Historias de una Ciudad que no Duerme y Otras Cosas

Amor de Cinco Minutos

Había algo profundamente absurdo en la manera como Martín observaba a los desconocidos en el subte. No era voyeurismo ni curiosidad morbosa; era más bien una especie de desesperación metafísica, una búsqueda de patrones en los rostros que se sucedían como fotogramas de una película sin argumento. Cada mañana, a las 7:23 exactamente, abordaba el vagón 7 de la línea B, y cada mañana se preguntaba si aquel día introduciría alguna variable nueva en la ecuación de su existencia cotidiana.

El vagón se llenaba gradualmente de cuerpos anónimos, cada uno encerrado en su propia burbuja de soledad. Martín había desarrollado una taxonomía particular de los pasajeros: estaban los Inmutables, aquellos que parecían haberse optimizado para la expresión del hastío; los Fugaces, que aparecían una vez y se desvanecían para siempre en el laberinto de la ciudad; y los Recurrentes, con quienes había establecido una intimidad silenciosa hecha de reconocimientos tácitos y miradas ocasionales.

Pero esa mañana de marzo, cuando la primavera comenzaba a insinuarse en los jardines de la superficie, Martín vio algo que alteró el orden establecido de su pequeño universo subterráneo. En el asiento frente al suyo, una mujer de quizás treinta años leía un libro cuya portada no alcanzaba a distinguir. No era extraordinariamente bella según los cánones convencionales, pero había en ella algo que trascendía la mera apariencia física: una especie de intensidad contenida, como si cada página que pasaba fuera una revelación personal.

Sus dedos, largos y delicados, sostenían el libro con una reverencia casi religiosa. Martín notó —porque era de esos hombres que notan todo— que no llevaba anillos, pero había una marca pálida en su dedo anular, la huella fantasma de un compromiso que ya no existía. Su cabello castaño caía en ondas suaves sobre sus hombros, y cuando levantaba la vista para verificar las estaciones, sus ojos —de un verde que recordaba a los bosques después de la lluvia— se encontraban brevemente con los suyos antes de regresar a las páginas.

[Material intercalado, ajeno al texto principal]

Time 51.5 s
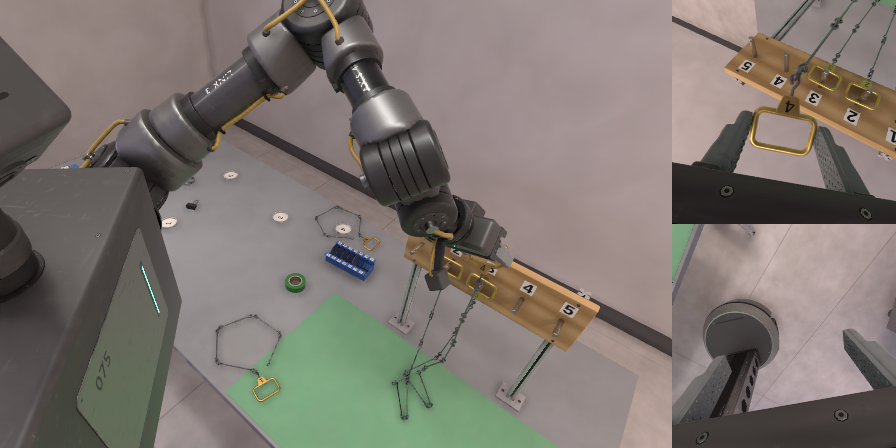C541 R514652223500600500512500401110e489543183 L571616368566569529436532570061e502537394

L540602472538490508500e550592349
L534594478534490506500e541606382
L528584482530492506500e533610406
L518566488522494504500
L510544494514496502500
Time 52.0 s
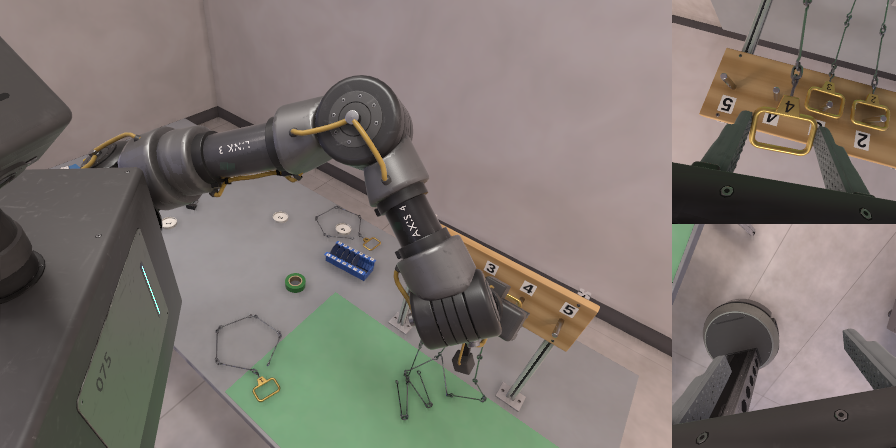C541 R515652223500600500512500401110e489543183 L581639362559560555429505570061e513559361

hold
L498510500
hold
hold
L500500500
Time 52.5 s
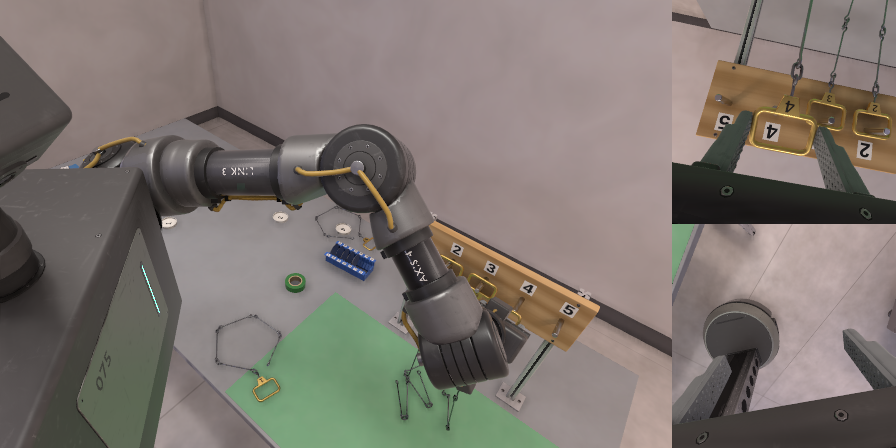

Era extraño cómo un simple intercambio de miradas podía alterar la percepción del tiempo. Los cinco minutos que duraba el trayecto entre su estación y la de ella se habían convertido en una eternidad comprimida, en un universo paralelo donde las leyes de la física parecían suspendidas. Martín comenzó a anticipar esos momentos con una intensidad que rayaba en lo obsesivo. Se descubrió eligiendo su ropa con más cuidado, llevando consigo libros que esperaba pudieran llamar su atención, ensayando conversaciones que jamás tendría el valor de iniciar.

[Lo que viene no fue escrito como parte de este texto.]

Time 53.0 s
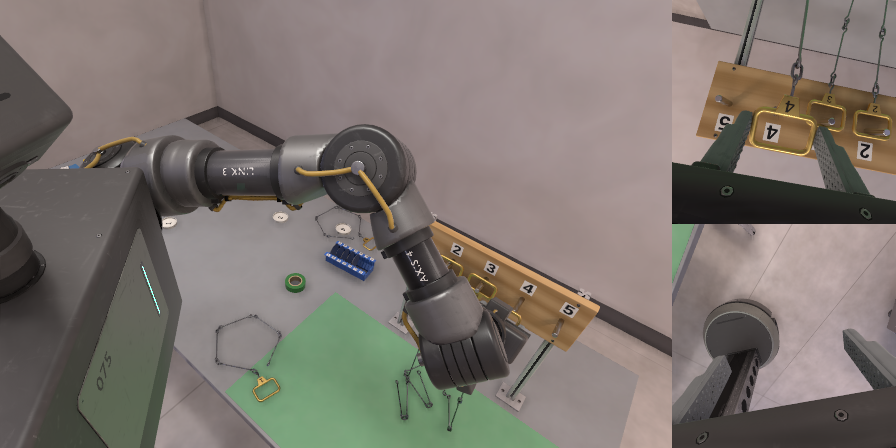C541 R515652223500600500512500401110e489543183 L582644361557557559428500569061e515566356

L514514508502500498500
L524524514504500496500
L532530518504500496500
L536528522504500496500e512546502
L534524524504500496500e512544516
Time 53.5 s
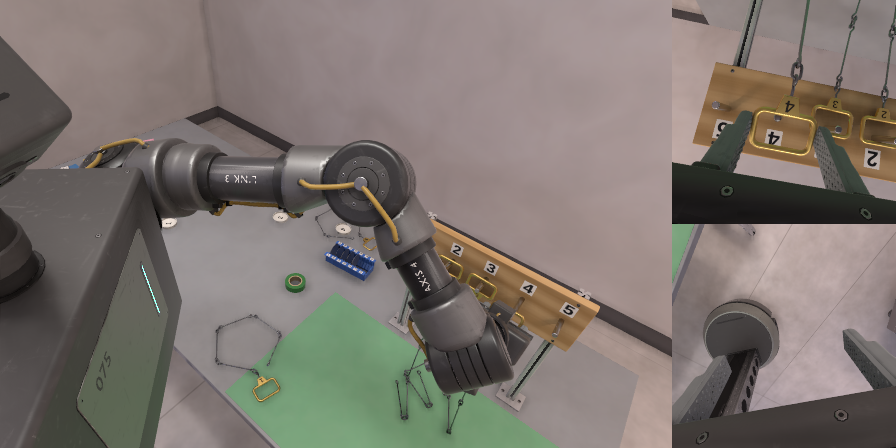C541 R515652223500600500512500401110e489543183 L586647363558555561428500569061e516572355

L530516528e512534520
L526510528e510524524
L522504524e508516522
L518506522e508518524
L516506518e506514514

Kafka habría entendido la burocracia emocional de estos encuentros no-encuentros. Había reglas tácitas, protocolos no escritos que gobernaban las interacciones en el transporte público. Mirar demasiado tiempo se consideraba invasivo; no mirar en absoluto, indiferente. Había que encontrar el equilibrio preciso entre el interés y el desapego, entre la conexión y la distancia.

Martín comenzó a estudiar los patrones de comportamiento de la mujer del libro —así la había bautizado en su mente—. Subía siempre en la tercera estación, invariablemente se dirigía al mismo asiento si estaba disponible, y leía durante exactamente doce minutos antes de guardar el libro en su bolso de cuero marrón. Sus movimientos tenían una calidad ritual, como si fueran parte de una ceremonia privada cuyo significado solo ella conocía.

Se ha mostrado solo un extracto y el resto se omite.